I have a Terraform module, which we'll call parent and a child module used inside of it that we'll refer to as child. The goal is to have the child module run the provisioner before the kubernetes_deployment resource is created. Basically, the child module builds and pushes a Docker image. If the image is not already present, the kubernetes_deployment will wait and eventually timeout because there's no image for the Deployment to use for creation of pods. I've tried everything I've been able to find online, output variables in the child module, using depends_on in the kubernetes_deployment resource, etc and have hit a wall. I would greatly appreciate any help!
parent.tf
module "child" {
source = ".\\child-module-path"
...
}
resource "kubernetes_deployment" "kub_deployment" {
...
}
child-module-path\child.tf
data "external" "hash_folder" {
program = ["powershell.exe", "${path.module}\\bin\\hash_folder.ps1"]
}
resource "null_resource" "build" {
triggers = {
md5 = data.external.hash_folder.result.md5
}
provisioner "local-exec" {
command = "${path.module}\\bin\\build.ps1 ${var.argument_example}"
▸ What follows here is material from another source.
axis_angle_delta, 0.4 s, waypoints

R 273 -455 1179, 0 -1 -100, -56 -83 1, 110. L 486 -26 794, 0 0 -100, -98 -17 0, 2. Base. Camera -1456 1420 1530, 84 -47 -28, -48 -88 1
interpreter = ["powershell.exe"]
}
}
Example Terraform error output:
module.parent.kubernetes_deployment.kub_deployment: Still creating... [10m0s elapsed]
Error output:
Error: Waiting for rollout to finish: 0 of 1 updated replicas are available...
In your child module, declare an output value that depends on the null resource that has the provisioner associated with it:
output "build_complete" {
# The actual value here doesn't really matter,
# as long as this output refers to the null_resource.
value = null_resource.build.triggers.md5
}
Then in your "parent" module, you can either make use of module.child.build_complete in an expression (if including the MD5 string in the deployment somewhere is useful), or you can just declare that the resource depends on the output.
resource "kubernetes_deployment" "example" {
depends_on = [module.child.build_complete]
...
}
Because the output depends on the null_resource and the kubernetes_deployment depends on the output, transitively the kubernetes_deployment now effectively depends on the null_resource, creating the ordering you wanted.